Strategy & the test pyramid

What to test, and at what level.

Advanced14 min · lesson 9 of 12

Because Terratest tests are slow and cost money, the strategic question is not “test everything” but “what is worth a real deploy.” The testing pyramid applies to infrastructure: a wide base of fast static checks (format, validate, Checkov, policy), a middle of plan-level and unit-ish tests, and a narrow top of full integration tests with Terratest. You do not Terratest every variable permutation — you Terratest the module’s core promise and the integrations that only real deploys can prove.

The infrastructure testing pyramid
top — few, slow, high-value
Terratest
real deploy + behavior
middle
plan / native tests
resolved values, cheap
policy (OPA/Conftest)
guardrails on the plan
base — many, instant, free
fmt / validate
syntax + schema
Checkov / lint
static misconfig
Push checks down the pyramid where you can. Reserve Terratest for behavior that only a real deploy proves.

What to actually test

Good Terratest targets: a reusable module’s happy path (given typical inputs, it produces working, correctly-configured infrastructure), critical security properties that must hold at runtime (the private subnet is really unreachable, the bucket really rejects public access), and integration seams (this module composes with that one). Skip things a cheaper layer already covers — a static scan already knows the bucket has encryption declared; Terratest is for “and it actually works.”

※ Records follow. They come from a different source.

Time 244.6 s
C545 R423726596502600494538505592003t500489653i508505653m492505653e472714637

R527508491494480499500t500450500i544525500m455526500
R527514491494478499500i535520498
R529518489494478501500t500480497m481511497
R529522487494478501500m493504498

Over-testing with Terratest is slow and expensive
Every Terratest case is a real deploy costing minutes and money, so a suite that exhaustively tests trivial permutations becomes a slow, pricey bottleneck teams start skipping. Move everything you can to the fast, free layers (validate, Checkov, plan tests), and reserve Terratest for the high-value behavioral and integration cases that justify a real deploy. Right-sizing the suite is as important as writing it.